Akibat dari tulisannya ini, Suwardi yang saat itu berusia 24 tahun ditangkap dan diasingkan ke Pulau Bangka. Keputusan
sepihak pemerintah kolonial ini langsung mendapat protes dari dua sahabat Suwardi yaitu Douwes Dekker dan Tjipto
Mangoenkoesoemo. Akhirnya, Suwardi dan kedua rekannya yang kemudian dikenal sebagai Tiga Serangkai itu
diasingkan ke Negeri Belanda.

Sepulang dari pengasingan pada bulan September 1919, Suwardi yang saat itu berusia 33 tahun memilih untuk
menghilangkan gelar kebangsawanan dari namanya dan berganti nama menjadi Ki Hajar Dewantara. Ki Hajar Dewantara
kemudian bergabung dengan sekolah untuk anak-anak pribumi yang dibina oleh saudaranya. Berbekal pengalaman
mengajar tersebut, Ki Hajar Dewantara kemudian mendirikan Perguruan Taman Siswa di Yogyakarta pada tanggal 3 Juli
1922.

Prinsip-prinsip ajaran Ki Hajar Dewantara yang menjadi pedoman di Taman Siswa antara lain:

1. Ing ngarsa sung tuladha (yang di depan memberikan teladan).
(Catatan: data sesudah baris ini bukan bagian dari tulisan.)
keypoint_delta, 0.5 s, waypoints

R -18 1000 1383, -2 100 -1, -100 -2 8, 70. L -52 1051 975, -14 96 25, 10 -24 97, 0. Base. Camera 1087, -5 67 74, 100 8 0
2. Ing madya mangun karsa (di tengah membangun semangat).

3. Tut wuri Handayani (dari belakang memberi dukungan).

Setelah zaman kemerdekaan, Ki Hajar Dewantara sempat menjabat sebagai Menteri Pendidikan, Pengajaran, dan
Kebudayaan Indonesia yang pertama. Pada tahun 1957, beliau mendapatkan gelar Doctor Honoris Causa dari Universitas
Gajah Mada. Sekitar dua tahun setelah menerima gelar tersebut, Ki Hajar Dewantara meninggal dan di makamkan di kota
kelahirannya Yogyakarta pada tanggal 28 April 1959.
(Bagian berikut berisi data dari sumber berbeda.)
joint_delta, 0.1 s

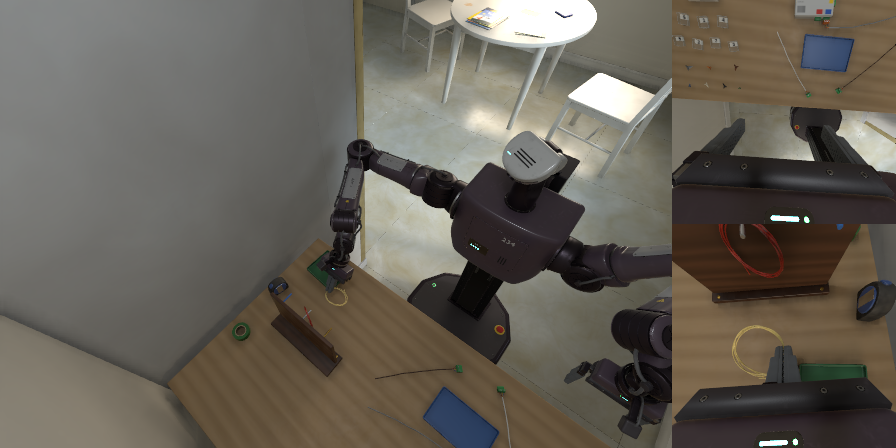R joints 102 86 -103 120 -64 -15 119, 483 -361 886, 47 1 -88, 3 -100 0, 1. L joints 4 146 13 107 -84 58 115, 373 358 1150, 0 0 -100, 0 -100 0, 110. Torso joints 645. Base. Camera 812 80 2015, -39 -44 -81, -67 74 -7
Ki Hajar Dewantara ditetapkan sebagai pahlawan nasional pada tanggal 28 November 1959 melalui surat keputusan
Presiden RI No.305 Tahun 1959. Untuk menghormati jasa-jasa beliau sebagai bapak pendidikan nasional, tanggal
kelahiran Ki Hajar Dewantara yaitu 2 Mei diperingati sebagai Hari Pendidikan Nasional.